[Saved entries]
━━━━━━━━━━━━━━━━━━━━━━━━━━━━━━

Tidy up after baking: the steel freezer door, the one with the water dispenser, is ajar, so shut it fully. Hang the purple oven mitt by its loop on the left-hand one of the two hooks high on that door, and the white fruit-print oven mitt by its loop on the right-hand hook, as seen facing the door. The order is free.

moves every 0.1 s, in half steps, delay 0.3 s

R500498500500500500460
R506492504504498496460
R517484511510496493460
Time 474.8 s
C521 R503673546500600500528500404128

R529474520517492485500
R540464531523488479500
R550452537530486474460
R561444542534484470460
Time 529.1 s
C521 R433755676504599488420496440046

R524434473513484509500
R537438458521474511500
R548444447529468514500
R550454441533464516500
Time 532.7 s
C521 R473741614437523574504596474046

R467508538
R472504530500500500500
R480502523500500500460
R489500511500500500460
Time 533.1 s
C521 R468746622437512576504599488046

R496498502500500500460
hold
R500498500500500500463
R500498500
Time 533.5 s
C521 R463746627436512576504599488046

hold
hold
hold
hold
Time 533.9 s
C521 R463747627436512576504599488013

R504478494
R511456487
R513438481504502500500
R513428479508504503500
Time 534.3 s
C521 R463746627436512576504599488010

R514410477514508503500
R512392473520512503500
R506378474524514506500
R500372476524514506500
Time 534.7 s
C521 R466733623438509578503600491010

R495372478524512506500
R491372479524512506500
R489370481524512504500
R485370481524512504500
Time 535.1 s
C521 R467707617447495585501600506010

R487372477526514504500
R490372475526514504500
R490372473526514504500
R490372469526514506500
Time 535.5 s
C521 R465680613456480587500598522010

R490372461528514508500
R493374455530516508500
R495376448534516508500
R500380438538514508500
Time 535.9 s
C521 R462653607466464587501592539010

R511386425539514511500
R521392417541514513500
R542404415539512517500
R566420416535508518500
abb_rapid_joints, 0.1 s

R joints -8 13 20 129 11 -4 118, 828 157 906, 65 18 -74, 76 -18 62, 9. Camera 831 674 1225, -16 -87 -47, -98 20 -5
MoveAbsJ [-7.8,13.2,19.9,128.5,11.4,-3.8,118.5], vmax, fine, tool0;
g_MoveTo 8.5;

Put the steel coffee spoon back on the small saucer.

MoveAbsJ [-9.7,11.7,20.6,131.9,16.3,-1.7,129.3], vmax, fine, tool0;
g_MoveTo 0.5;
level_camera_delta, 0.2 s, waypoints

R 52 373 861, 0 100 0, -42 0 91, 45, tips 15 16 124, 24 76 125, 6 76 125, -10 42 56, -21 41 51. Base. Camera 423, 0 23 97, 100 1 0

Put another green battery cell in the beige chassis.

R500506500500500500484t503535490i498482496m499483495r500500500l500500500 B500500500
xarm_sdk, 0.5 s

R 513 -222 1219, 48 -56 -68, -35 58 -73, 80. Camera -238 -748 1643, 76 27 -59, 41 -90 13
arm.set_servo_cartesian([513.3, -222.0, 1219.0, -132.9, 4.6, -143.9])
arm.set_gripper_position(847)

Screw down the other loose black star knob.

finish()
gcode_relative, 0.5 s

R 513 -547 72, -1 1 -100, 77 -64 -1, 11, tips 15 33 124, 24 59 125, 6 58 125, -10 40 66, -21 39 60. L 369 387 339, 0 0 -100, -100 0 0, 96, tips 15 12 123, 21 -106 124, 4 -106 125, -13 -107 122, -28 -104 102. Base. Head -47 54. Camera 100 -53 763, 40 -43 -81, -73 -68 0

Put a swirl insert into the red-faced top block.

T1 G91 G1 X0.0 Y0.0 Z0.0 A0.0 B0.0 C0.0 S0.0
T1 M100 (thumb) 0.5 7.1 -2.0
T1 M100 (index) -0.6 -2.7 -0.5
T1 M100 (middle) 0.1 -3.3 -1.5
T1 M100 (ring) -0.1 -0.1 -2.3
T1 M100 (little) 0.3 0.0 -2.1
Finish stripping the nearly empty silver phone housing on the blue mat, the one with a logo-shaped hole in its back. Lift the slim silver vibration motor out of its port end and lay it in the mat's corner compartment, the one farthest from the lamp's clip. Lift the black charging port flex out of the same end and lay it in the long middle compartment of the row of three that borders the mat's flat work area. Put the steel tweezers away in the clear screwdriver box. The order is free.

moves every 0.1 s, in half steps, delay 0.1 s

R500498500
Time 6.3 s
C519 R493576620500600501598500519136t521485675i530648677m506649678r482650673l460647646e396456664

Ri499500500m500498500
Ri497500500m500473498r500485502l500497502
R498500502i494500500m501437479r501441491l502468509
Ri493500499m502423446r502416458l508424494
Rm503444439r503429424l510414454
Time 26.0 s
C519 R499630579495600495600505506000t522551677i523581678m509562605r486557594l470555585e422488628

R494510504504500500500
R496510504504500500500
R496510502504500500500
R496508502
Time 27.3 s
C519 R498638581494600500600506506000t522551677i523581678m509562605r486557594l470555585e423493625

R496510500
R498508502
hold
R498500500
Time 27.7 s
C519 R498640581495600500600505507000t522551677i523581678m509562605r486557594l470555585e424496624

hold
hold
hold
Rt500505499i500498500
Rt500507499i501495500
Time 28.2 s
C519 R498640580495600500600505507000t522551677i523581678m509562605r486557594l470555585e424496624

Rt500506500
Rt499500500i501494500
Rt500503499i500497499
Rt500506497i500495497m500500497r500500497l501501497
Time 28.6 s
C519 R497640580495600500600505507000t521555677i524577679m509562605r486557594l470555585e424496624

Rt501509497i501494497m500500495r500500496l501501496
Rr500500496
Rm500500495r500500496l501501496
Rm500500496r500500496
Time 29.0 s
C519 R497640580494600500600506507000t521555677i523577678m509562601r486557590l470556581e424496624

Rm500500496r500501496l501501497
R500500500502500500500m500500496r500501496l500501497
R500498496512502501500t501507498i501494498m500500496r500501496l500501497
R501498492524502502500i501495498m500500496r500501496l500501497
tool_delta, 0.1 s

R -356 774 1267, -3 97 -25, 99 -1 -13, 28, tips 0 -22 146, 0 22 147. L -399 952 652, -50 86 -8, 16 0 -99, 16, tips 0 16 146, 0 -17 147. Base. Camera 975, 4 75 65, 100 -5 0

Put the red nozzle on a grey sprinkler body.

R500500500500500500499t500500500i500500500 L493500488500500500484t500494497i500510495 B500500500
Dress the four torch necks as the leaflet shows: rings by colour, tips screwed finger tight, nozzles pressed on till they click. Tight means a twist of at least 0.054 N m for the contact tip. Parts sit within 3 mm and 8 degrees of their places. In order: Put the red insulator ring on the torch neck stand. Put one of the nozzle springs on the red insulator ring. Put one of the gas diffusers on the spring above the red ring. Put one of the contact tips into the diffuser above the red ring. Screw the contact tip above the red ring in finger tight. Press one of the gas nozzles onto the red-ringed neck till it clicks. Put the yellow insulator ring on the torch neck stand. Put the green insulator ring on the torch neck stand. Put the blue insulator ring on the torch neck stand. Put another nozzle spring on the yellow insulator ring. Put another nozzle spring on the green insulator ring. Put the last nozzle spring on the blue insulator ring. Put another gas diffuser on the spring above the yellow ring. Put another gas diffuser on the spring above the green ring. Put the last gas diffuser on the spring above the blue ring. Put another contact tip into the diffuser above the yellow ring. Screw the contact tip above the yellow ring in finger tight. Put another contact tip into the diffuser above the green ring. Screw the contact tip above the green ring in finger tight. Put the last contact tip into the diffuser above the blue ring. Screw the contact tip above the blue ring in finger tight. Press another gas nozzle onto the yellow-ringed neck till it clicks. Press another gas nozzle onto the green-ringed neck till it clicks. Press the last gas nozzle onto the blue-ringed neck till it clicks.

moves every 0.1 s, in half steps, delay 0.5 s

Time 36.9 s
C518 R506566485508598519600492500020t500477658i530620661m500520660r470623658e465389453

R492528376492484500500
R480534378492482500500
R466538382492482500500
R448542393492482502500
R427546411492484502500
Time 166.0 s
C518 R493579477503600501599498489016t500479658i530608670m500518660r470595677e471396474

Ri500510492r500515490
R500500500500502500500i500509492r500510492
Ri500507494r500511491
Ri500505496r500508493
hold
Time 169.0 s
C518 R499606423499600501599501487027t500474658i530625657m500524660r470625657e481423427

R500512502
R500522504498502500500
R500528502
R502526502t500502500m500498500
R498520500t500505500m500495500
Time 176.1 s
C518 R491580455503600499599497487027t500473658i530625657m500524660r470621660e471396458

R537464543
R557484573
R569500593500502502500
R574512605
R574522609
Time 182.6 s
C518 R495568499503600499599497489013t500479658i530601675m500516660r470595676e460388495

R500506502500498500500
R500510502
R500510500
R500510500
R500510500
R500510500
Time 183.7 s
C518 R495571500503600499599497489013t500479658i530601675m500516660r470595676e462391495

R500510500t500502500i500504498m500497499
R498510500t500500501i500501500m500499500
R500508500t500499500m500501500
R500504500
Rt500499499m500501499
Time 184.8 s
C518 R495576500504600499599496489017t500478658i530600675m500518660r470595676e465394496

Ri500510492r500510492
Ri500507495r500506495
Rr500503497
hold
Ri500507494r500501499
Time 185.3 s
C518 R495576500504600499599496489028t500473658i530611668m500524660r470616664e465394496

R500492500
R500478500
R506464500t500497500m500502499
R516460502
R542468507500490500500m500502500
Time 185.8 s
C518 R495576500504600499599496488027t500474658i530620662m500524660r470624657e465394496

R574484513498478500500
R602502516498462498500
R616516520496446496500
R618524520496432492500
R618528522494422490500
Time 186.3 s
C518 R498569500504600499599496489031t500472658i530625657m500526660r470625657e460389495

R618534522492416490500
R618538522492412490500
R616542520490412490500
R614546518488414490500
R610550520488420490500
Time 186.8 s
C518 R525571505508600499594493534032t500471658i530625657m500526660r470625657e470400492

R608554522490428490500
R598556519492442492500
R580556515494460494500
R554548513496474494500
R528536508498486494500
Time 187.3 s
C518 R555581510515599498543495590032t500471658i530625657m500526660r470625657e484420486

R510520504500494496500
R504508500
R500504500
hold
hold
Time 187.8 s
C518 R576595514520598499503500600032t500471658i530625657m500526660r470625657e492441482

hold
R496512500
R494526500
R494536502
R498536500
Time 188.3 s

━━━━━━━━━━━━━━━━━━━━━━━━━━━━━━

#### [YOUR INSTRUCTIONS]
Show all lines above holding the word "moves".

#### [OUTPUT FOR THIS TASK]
moves every 0.1 s, in half steps, delay 0.3 s
moves every 0.1 s, in half steps, delay 0.1 s
moves every 0.1 s, in half steps, delay 0.5 s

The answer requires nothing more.